ARGUMENTOS DE INTELIGÊNCIA E SENSO
Vieira usa inteligentemente o argumento de que a condenação à ignorância é absurdo e injusto. «E viverão com tal ignorância, como vivem os muito rúticos, de cuja salvação duvidam muitas vezes os varões doutos, pela notável ignorância dos mistérios que reciprocamente devem saber». E acrescenta logo outro argumento prático, conhecendo bem a «gente de nação» e os cristãos-novos: sendo estes «separados do estado vil e de ofícios mecânicos» perder-se-ia o seu contributo, pois não aprenderiam os ditos ofícios, deixando de participar para a riqueza da pátria. Assim, este género de castigo teria a mesma «deformidade», de ser contra inocentes; «porque os filhos de homens de nação, de sete ou oito anos, e ainda de dez ou doze, não têm uso de razão para haverem de pecar nas matérias de fé». E os casamentos? A proibição apenas serviria para alcançar o objetivo contrário ao pretendido, se o fim seria extinguir nos homens de nação o judaísmo: «a experiência mostra que o meio mais proporcionado para o intento é o de se misturarem em casamentos com cristãos-velhos». Afinal, o Padre António Vieira vem dizer que uma lei nova como esta conduz a resultados nefandos.

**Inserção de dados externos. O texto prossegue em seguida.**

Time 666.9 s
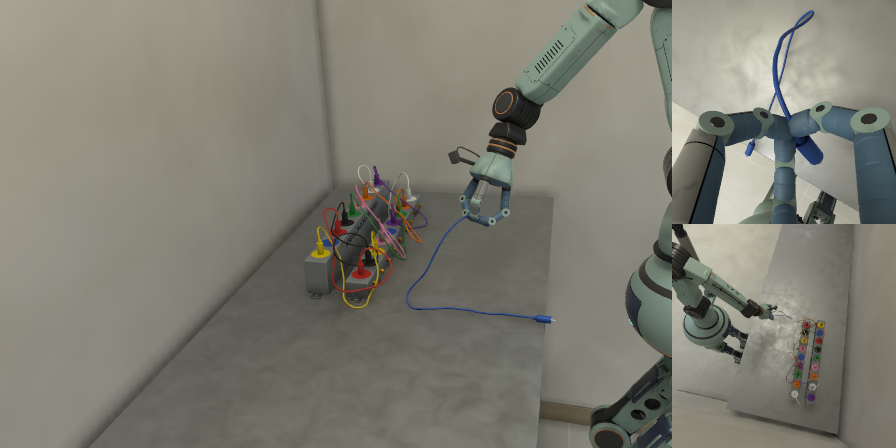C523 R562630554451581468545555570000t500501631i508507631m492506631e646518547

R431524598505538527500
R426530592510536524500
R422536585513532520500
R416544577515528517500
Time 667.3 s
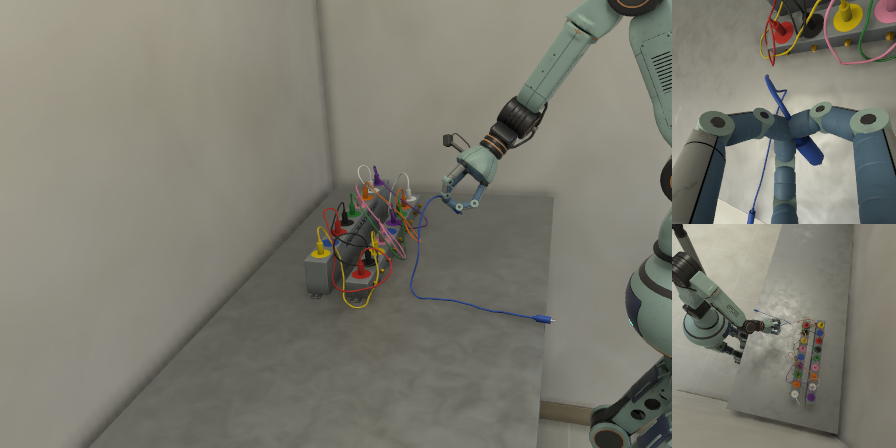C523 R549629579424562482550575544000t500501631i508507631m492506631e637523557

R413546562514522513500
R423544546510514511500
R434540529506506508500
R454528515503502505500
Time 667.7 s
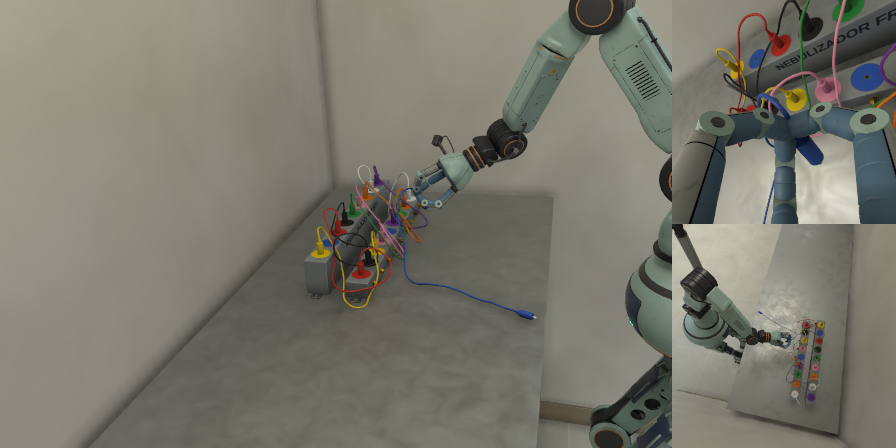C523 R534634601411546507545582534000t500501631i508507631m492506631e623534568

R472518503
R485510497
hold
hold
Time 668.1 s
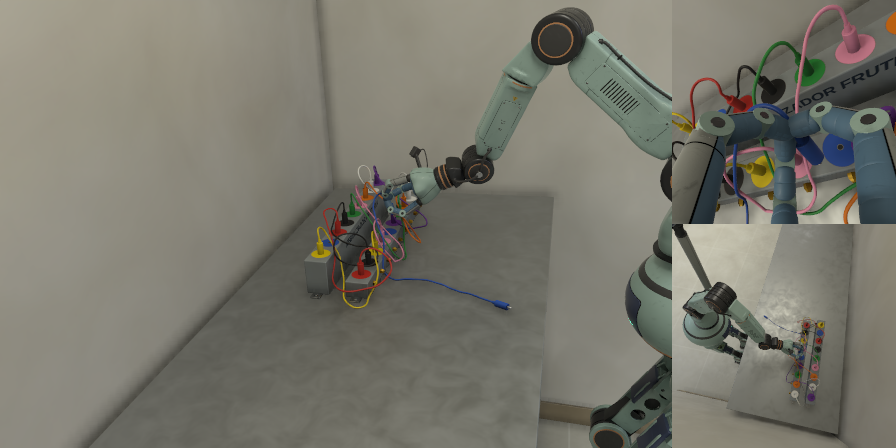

E encontramos uma defesa que hoje qualificaríamos de institucionalista. «Em todas ou quase todas as coisas é sempre melhor seguir as constituições antigas, as quais todas as vezes que se mudam, se pioram; porque ainda quando a mudança aproveitar, perturba, e por isso se deve evitar, na opinião de Santo Agostinho, pois ordinariamente, posto que seja para melhor estado da república, costuma ser causa de maiores males dela…». Para S. Gregório Nazianzeno: «tanto tem de bem e louvável mudar o parecer e a resolução menos acertada e conveniente, quanto mais de torpe o perseverar nela».

 

A EXIGÊNCIA DA EQUIDADE
Usando exaustivamente argumentos de racionalidade, o Padre António Vieira demonstra com meridiana clareza que a medida é errada, para além das razões de elementar justiça, em virtude das más consequências que suscita. E assim, «os cristãos descendentes do sangue hebreu não pedem nem pretendem perdão geral, porque o perdão é remetido para culpados e eles querem só remédio para inocentes; e assim suplicam, e só querem, que o sumo pontífice oiça as claríssimas razões dos gravames que apresentaram, e os mande examinar juntamente com todas as razões em contrário, papeis e requerimentos do Santo Ofício de Portugal, e que depois de ouvidas ambas as partes, julgue Sua Santidade o que for mais conveniente à fé e à justiça, e aplique remédio eficaz para que em Portugal padeçam os culpados sem gravame dos inocentes…». Vieira é especialmente enfático neste desígnio e sabendo nós as suas preocupações fundamentais, percebemos que a enumeração dos argumentos visa sensibilizar os interlocutores sobre a correção das suas ideias. O método usado nos «Sermões», visando persuadir os fiéis, é transposto para os memoriais, as notas ou as cartas. E o certo é que a visão de conjunto que começamos a ter da obra de Vieira demonstra que muito mais do que o jogo admirável de imagens, de palavras e de figuras de estilo, o autor revela uma inteligência informada e argumentativa, com um pensamento próprio, com ideias claras e distintas, não confundíveis com qualquer formalismo. E o cavalo de batalha de Vieira é a exigência de não proceder a generalizações iníquas. E por isso recorda a lembrança intolerável e tremenda de um falso acusado levado a confessar um crime que não fizera com medo de perder a própria vida.